她在走一條完全沒有退路的道路,而這個道路的盡頭,等著她的永遠不會是心愛男人的回眸,只怕充滿的是苦澀與不堪,可是無所謂了,只要能得到他,哪怕只是像這種威脅來的,她也認了。
沉默半晌,他眼里閃過了一絲了解。
「希望你以後不要後悔。
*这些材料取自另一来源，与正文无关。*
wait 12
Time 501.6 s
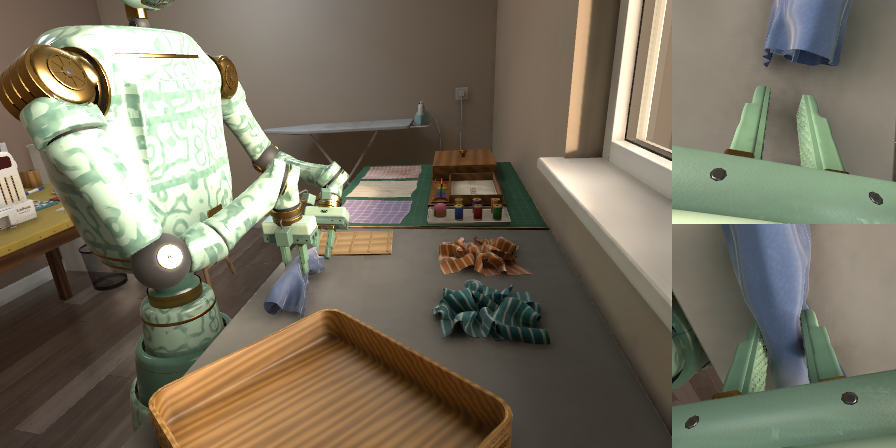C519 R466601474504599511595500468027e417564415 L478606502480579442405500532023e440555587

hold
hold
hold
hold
」他的神情太過復雜,哪怕是見多識廣的她,也讀不明白。
「我雲縴縴長這麼大,悔字怎麼寫,現在還不知道。」吹了吹指甲,縴指輕輕地點了點自己的唇,「既然你不反對,那麼來蓋個章吧。」
他定定地注視著她,良久,臉上浮現一抹笑容,那是他們相識以來,他第一次在她面前笑,讓她看傻了眼。
他一定很少笑,這是她腦海里閃過的第一句話。因為這樣的韓玉竹,真的是漂亮,對,就是漂亮,讓人驚艷地不可思議,本來帶著幾分秀氣的男性面容,因為那抹淡笑,竟然如同綻放的雪地蓮花一般,展現出絕世的璀璨風華,讓雲縴縴看傻了眼。
本來是舒服地窩在他的懷中,卻被他一把壓進床褥之中。
「你……」要干什麼?
男人接下來的行動回答了她還未問出口的。
她的身體真是極品中的極品,這樣的女人,需要用這樣的方式來留住男人?韓玉竹深邃的眸子中閃過一絲灼亮的光芒。其實雲縴縴的心思,真是非常好懂,這樣的一個女人,怎麼去做一個酒樓的老板娘,在那種復雜的場所里打混?
還是她只有在面對他時,才會這般的單純與無助,逼到極點的反應,還真是耐人尋味。